We need to emphasize that decontamination is explicitly mandatory for individuals exposed to high-volume gas exposure.

Primary Therapeutic Procedures

The first step in treating patients exposed to poisonous gases is to ensure their vital signs, such as airway, breathing, and circulation (ABC), are stable. If needed, cardiopulmonary resuscitation (CPR) should be performed. Oxygen therapy using inhaler masks should be given if the patient shows signs of low blood oxygen or other respiratory issues. In cases where there is a risk of low blood pressure or other concerning symptoms, IV access or serum therapy is crucial. Inhaled bronchodilators, also known as “Rescue Inhalers,” should be used for bronchospasm.

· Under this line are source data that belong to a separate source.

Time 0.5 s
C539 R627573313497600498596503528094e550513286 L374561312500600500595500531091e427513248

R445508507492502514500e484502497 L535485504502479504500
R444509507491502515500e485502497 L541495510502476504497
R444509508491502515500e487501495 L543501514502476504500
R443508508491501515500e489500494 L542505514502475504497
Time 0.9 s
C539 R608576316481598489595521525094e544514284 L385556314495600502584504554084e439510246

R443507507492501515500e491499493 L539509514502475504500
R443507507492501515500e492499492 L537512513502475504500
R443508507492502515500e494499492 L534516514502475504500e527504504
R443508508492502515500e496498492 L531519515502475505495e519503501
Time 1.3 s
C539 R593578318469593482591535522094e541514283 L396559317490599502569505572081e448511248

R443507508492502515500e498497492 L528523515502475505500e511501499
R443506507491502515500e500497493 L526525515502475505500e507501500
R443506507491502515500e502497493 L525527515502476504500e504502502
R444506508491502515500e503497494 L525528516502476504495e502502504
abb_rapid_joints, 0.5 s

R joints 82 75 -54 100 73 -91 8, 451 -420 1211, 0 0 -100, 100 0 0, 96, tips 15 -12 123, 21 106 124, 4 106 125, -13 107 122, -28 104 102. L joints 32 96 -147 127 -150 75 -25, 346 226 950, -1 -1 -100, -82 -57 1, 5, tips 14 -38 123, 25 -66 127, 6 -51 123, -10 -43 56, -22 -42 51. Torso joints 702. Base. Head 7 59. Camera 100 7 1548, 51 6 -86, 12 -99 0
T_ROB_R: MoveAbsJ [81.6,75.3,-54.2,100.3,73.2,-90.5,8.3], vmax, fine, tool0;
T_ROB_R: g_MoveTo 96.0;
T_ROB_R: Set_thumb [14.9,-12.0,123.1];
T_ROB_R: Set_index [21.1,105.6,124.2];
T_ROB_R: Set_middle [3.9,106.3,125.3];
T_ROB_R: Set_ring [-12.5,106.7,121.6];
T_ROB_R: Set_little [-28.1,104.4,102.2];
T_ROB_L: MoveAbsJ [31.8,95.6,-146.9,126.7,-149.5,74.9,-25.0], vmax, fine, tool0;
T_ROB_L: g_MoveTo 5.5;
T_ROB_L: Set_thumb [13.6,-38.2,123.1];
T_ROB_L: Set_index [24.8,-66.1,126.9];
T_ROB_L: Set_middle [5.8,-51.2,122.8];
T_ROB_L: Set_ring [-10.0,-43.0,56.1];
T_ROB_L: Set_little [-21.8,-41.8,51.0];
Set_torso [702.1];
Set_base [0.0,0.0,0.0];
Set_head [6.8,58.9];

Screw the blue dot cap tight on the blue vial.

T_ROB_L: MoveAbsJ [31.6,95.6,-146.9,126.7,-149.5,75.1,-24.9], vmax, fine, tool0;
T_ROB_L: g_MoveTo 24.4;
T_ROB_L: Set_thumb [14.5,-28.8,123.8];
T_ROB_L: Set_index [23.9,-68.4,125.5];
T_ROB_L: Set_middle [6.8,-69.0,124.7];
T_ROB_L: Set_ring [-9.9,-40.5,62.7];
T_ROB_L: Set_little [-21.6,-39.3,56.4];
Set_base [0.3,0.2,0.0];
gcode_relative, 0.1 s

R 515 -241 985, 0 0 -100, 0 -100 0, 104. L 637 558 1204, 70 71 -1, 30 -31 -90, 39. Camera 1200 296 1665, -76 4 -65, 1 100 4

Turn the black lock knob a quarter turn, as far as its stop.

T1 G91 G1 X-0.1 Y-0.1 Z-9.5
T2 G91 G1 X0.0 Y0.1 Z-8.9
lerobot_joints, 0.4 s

Specific Therapeutic Procedures

Certain gases require more advanced treatments to cure toxication. Pralidoxime is often used in combination with Atropine (2PAM; 2-pyridine aldoxime methyl chloride, a muscarinic antagonist) to treat the parasympathetic effects of organophosphate poisoning.

The recommended initial dose of Atropine in cases of moderate to severe symptoms is 2 to 5 mg given as an intravenous infusion for adults, and for children, it is 0.5 mg per kg of their body weight. If the patient does not respond to the initial treatment, the dose should be doubled every 3-5 minutes until clinical improvement is observed. Oxygen therapy is not necessary before administering Atropine.

For the treatment of Nicotine symptoms and, where applicable, Pralidoxime can be used. Scientific sources recommend using this compound for the existence of Cholinergic signs/symptoms, nervous and muscle functioning disorders, or when facing Delayed Neuropathy compounds.

The recommended dosage of Pralidoxime is 30mg for adults and 25-50 mg for children per kg of body weight as an intravenous infusion over 30 minutes. For adults, the same process can be repeated with an 8mg dosage after 1 hour if symptoms persist and where required. For children, the dosage will be 10-30mg per kg of body weight and can be repeated as an intravenous infusion every hour.

If Pralidoxime therapy is required, it should not be injected prior to Atropine, and it is advisable to use it in line with Atropine (both at the same time).

The information on this topic is subject to change as new evidence emerges, and the report will be updated accordingly.